The Sixteenth Conference of the Parties (COP-16) could have been a eulogy for the United Nations Framework Convention on Climate Change (UNFCCC). The failure to obtain a long-term legally binding agreement at COP-15 in Copenhagen substantially lowered expectations that a deal to manage global greenhouse gas emissions could be worked out by the UNFCCC. However the 2010 Conference closed on a high note with consensus being achieved on several important agreements, in forestry, financing and technology transfer.

ACUPCC UNCF COP-16

UNCF and Second Nature hosted a side event at COP-16 on the ACUPCC as a framework for advancing sustainability

At the onset of the conference, tensions were elevated as numerous countries expressed misgivings about the backroom process that lead to COP-15’s political, yet non-official, Copenhagen Accord. Trying to alleviate these concerns, the President of COP-16, Mexican Minster of Foreign Affairs Patricia Espinosa, continuously pledged transparency as agreements were drafted.

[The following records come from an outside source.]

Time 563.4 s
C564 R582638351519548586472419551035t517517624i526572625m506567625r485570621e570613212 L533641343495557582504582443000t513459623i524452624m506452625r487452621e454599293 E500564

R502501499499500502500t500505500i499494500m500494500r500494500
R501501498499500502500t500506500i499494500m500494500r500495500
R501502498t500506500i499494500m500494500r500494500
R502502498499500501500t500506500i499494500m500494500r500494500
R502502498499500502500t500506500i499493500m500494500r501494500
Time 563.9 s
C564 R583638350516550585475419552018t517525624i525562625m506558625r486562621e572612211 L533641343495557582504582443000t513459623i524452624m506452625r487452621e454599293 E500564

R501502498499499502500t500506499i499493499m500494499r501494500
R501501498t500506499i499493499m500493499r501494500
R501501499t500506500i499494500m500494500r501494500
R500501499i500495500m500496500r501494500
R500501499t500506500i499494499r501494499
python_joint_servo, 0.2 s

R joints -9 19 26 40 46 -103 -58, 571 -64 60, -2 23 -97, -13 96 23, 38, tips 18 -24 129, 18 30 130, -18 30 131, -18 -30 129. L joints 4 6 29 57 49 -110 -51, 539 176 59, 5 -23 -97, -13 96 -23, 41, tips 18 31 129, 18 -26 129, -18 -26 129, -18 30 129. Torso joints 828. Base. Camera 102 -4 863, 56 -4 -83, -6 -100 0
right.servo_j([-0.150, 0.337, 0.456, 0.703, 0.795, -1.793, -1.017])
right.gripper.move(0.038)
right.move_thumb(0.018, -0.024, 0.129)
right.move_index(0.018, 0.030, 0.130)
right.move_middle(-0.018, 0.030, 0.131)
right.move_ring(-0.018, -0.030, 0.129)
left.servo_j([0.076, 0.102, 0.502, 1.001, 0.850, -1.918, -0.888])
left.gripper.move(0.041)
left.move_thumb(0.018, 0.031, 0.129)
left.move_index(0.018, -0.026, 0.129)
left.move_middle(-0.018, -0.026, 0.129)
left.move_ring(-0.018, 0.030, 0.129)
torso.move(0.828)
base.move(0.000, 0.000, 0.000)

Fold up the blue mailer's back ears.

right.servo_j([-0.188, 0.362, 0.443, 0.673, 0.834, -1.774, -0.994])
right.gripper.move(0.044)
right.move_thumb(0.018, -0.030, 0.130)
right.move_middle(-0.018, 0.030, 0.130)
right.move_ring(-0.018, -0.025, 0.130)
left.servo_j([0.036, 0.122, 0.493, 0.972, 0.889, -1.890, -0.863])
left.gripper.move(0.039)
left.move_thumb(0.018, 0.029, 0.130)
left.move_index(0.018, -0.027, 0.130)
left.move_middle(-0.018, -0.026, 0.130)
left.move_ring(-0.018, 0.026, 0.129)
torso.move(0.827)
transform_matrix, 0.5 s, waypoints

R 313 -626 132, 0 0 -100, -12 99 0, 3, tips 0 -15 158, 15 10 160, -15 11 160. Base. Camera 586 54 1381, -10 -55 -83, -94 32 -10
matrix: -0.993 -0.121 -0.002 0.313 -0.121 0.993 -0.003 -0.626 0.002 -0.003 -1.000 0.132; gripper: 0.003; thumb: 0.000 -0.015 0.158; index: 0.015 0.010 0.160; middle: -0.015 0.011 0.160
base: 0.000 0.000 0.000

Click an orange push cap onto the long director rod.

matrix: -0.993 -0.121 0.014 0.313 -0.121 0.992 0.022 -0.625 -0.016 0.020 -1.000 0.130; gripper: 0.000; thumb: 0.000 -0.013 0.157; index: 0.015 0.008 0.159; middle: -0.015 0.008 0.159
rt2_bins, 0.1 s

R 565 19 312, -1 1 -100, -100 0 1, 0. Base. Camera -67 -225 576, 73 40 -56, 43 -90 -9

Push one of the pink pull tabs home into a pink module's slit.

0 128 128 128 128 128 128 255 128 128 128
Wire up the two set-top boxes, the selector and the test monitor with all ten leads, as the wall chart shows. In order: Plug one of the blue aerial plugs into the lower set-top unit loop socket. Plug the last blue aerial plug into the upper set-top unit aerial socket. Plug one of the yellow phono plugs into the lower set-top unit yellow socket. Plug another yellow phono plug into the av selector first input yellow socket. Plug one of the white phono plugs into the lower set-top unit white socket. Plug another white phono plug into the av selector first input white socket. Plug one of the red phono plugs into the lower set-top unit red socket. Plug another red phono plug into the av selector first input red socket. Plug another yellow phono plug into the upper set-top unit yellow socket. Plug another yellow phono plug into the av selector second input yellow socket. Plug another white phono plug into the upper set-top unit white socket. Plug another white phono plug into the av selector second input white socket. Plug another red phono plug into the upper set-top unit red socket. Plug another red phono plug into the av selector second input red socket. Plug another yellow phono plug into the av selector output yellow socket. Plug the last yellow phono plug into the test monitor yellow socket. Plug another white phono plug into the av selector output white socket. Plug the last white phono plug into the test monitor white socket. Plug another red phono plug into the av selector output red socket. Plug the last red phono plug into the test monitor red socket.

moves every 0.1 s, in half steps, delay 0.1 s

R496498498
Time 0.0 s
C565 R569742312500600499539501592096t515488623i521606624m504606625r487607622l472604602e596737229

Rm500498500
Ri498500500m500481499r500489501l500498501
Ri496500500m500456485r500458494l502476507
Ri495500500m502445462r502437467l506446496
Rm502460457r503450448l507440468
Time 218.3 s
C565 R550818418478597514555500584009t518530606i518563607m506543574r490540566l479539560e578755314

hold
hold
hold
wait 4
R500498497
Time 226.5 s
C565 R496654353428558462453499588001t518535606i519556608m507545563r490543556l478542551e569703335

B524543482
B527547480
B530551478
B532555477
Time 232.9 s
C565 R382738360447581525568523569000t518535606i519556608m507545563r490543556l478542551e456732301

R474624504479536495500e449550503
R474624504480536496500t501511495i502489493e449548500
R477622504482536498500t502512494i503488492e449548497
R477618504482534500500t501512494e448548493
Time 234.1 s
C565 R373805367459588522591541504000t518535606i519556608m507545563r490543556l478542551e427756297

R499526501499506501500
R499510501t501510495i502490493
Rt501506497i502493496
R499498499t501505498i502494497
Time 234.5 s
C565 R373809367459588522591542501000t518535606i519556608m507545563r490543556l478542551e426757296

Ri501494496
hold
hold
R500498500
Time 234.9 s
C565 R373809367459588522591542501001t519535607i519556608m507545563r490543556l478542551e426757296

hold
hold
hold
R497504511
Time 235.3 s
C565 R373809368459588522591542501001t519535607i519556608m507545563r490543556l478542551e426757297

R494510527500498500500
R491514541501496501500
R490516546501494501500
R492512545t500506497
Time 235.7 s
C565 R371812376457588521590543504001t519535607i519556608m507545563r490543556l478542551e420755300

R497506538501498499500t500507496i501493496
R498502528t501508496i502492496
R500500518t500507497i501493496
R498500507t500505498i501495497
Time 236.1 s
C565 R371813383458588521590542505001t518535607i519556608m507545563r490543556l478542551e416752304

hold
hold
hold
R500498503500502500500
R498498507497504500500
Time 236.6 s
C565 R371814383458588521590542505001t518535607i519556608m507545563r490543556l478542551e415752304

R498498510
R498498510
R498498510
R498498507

Such efforts to placate the convention attendees were drowned out on the conference’s opening day when Japan vociferously stated that it would not agree to an extension of the Kyoto Protocol, with Canada and Australia following suit. Whether or not to extend the first agreement to reduce emissions past the 2012 sunset has been a looming issue since the failure in Copenhagen to obtain a long-term, legally binding replacement for it.